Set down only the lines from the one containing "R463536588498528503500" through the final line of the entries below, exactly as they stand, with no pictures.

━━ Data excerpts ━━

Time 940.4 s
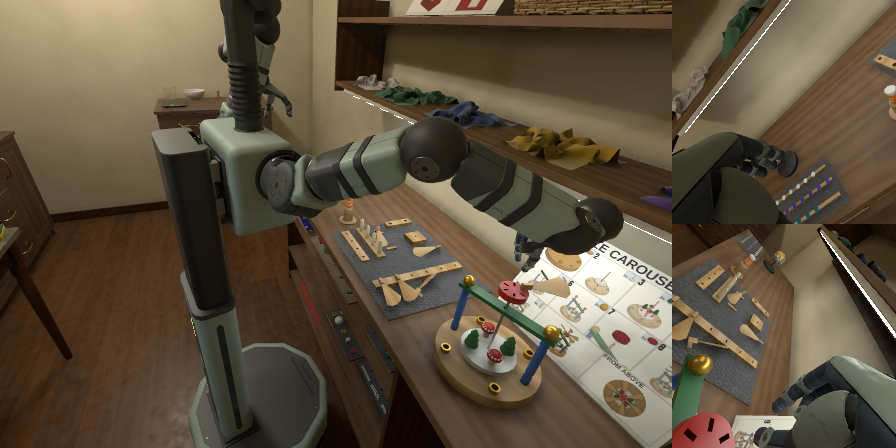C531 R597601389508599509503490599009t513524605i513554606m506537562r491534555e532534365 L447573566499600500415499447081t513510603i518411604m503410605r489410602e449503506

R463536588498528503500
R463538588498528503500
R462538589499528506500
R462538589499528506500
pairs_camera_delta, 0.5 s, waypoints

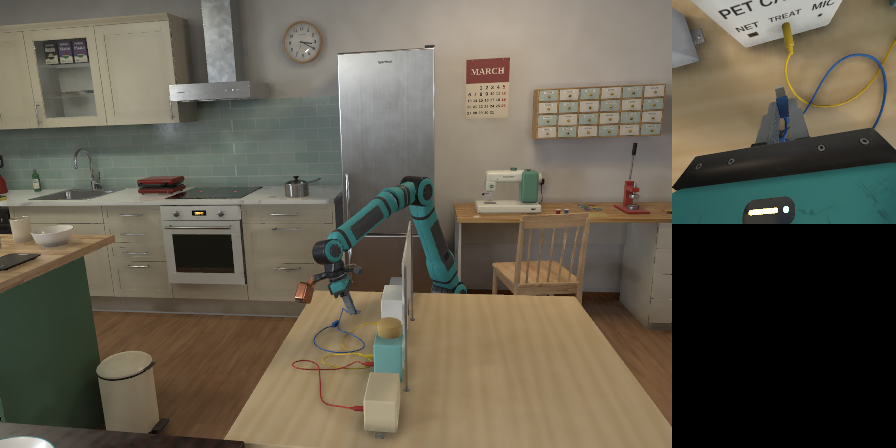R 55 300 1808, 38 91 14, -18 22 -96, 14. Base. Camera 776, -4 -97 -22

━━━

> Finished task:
R463536588498528503500
R463538588498528503500
R462538589499528506500
R462538589499528506500
pairs_camera_delta, 0.5 s, waypoints

R 55 300 1808, 38 91 14, -18 22 -96, 14. Base. Camera 776, -4 -97 -22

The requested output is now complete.